To introduce the legal amendments required to bring the above into effect, Notification No. 47/2019-CT dt. 9th October, 2019 was released. However, as has been the trend under the GST regime, the Notification was released with confusing provisions. The Notification sought to give an option to the taxpayers with turnover less than Rs. 2 Crores to not file the annual return in Form GSTR-9. Following this option, the Notification provides as below –
“Provided that the said return shall be deemed to be furnished on the due date if it has not been furnished before the due date.”
This means that if a taxpayer opts to avoid filing the annual return in GSTR-9 before the due date, it would be deemed to have been filed. What exactly does this imply?
One interpretation of this proviso is that if a taxpayer does not file the GSTR-9 by the due date, it shall be assumed that the GSTR-9 auto populated on the GST portal, generated from the GSTR-1 and GSTR-3B filed during the financial year, is final and the same shall be deemed to be filed as is by the taxpayer. This could consequently be interpreted as the taxpayer accepting that the GSTR-1 and GSTR-3B filed during the financial years are correct as per the books of accounts.
It is expected and natural for errors to be present, these being the sunrise years of a whole new indirect tax regime. It is, therefore, highly recommended to file the annual return even if the turnover in the relevant financial year does not cross Rs. 2 Crores. Filing the return allows a taxpayer to correct errors that may have inadvertently crept in in the GST returns. In the absence of a revision mechanism, the annual return is the only option left with the taxpayers to correct the errors. This has also been propounded by the various Press Releases of June and July 2019 towards Annual Return and GST Audit.

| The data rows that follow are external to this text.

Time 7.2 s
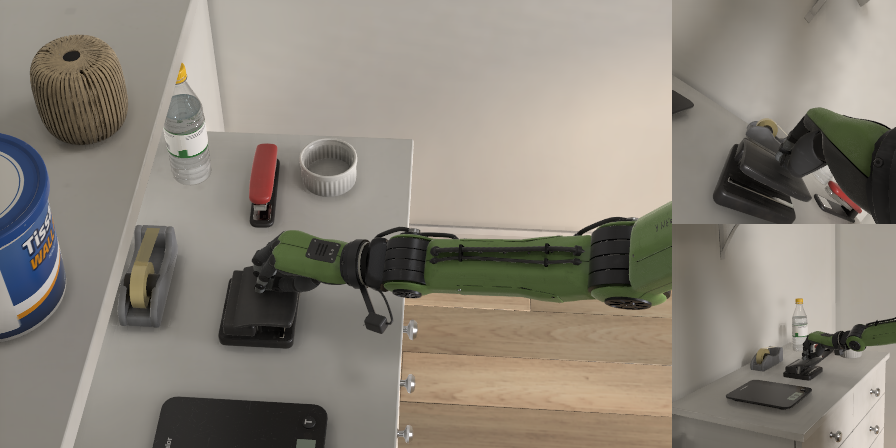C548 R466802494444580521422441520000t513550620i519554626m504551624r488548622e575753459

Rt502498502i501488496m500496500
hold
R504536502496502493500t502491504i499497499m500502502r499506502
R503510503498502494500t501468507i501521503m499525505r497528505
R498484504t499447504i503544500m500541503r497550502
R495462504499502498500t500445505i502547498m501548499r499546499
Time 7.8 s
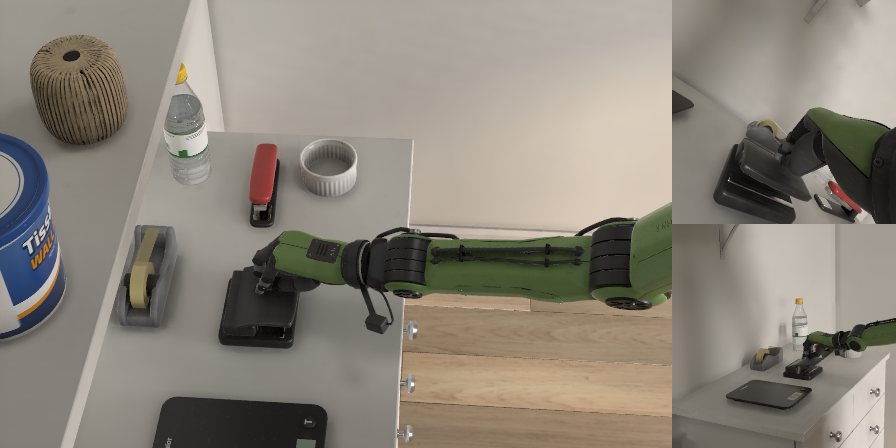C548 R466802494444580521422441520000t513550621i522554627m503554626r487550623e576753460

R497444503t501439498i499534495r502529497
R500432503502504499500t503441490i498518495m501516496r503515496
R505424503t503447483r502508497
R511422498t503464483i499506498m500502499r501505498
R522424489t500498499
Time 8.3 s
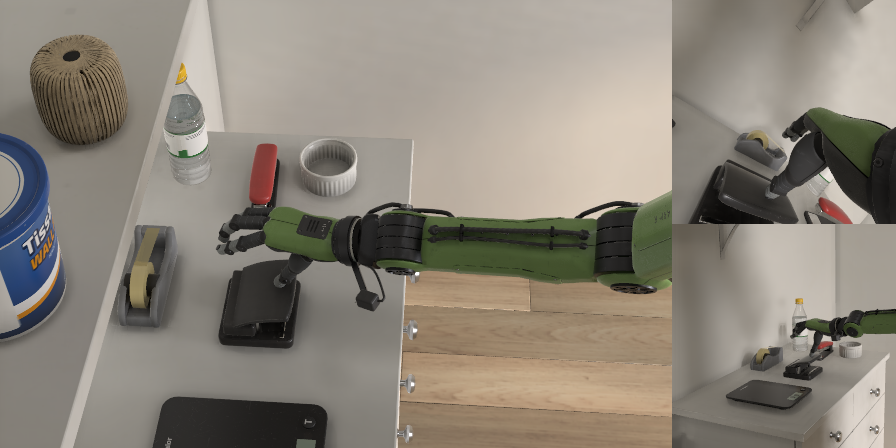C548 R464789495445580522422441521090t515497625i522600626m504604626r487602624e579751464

Secondly, this also gives the taxpayers an opportunity to identify the problems and take the necessary actions to avoid committing the same errors going forward. The burden of interest on output tax liability for the years under discussion is huge, considering Section 50 is being interpreted by the Revenue in a negative light, by demanding interest on the gross tax liability, i.e. without adjustment of ITC. Even in cases of excess payments or liability discharged erroneously or under the wrong tax heads, the only option available to the taxpayers is to disclose the correct position in the annual return and discharge the balance liability or claim a refund of the excess paid.

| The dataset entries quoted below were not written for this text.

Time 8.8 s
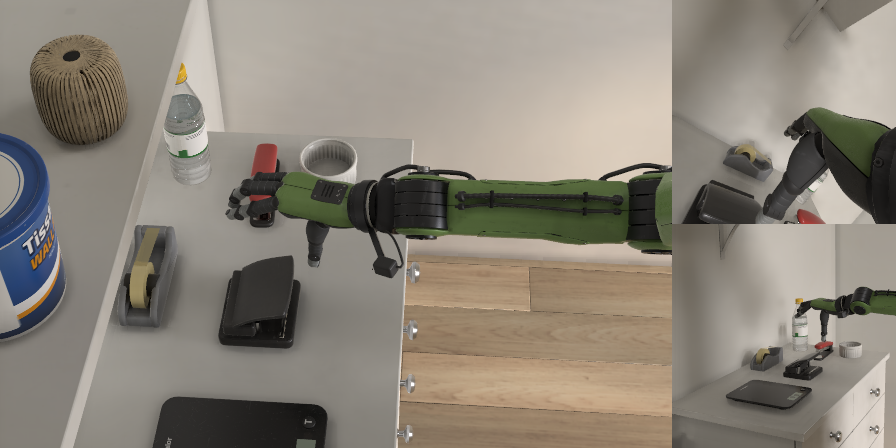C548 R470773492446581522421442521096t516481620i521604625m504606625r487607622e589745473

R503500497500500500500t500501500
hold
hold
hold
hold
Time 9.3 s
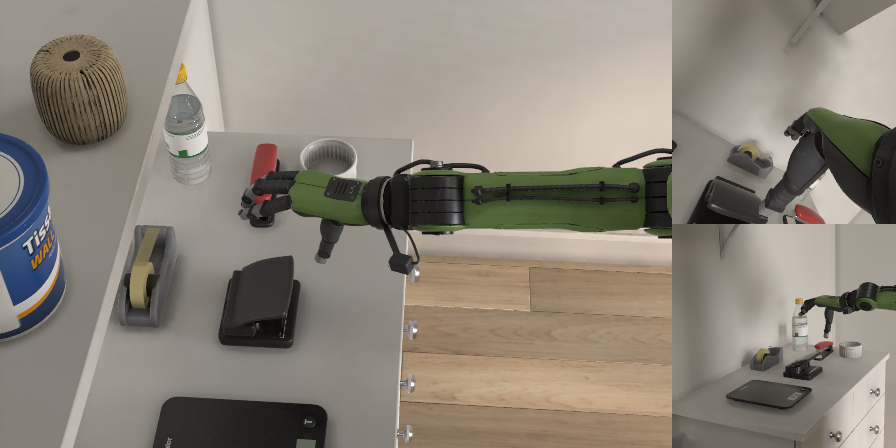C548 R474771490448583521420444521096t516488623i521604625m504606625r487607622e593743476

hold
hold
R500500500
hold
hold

Additionally, filing the annual return would count towards the taxpayer making a conscious effort to rectify his returns. This could eventually help in avoiding department action as concealment of transactions. This would, undoubtedly, reduce the exposure to possible scrutiny and audit action by the department.

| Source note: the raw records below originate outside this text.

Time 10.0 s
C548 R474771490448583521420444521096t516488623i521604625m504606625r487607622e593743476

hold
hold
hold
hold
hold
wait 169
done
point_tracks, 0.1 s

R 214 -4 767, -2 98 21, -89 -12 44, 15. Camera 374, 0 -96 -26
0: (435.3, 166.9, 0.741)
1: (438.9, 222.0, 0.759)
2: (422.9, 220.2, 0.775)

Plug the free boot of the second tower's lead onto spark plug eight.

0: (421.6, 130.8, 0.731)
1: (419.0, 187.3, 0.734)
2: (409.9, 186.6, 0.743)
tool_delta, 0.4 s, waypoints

It is an accepted position both by the Authorities and the taxpayers that the Annual Return is difficult to wrap one’s head around. Almost in every Council meeting, there is an item on the agenda for simplification of the GST compliance, specifically annual return and audits. However, there is now a reasonable clarity as to how one should approach and file these statements, what actions are to be taken and how. In view of the above, it is once again highly recommended that the annual returns are filed by all taxpayers, even if the option has been given to avoid it.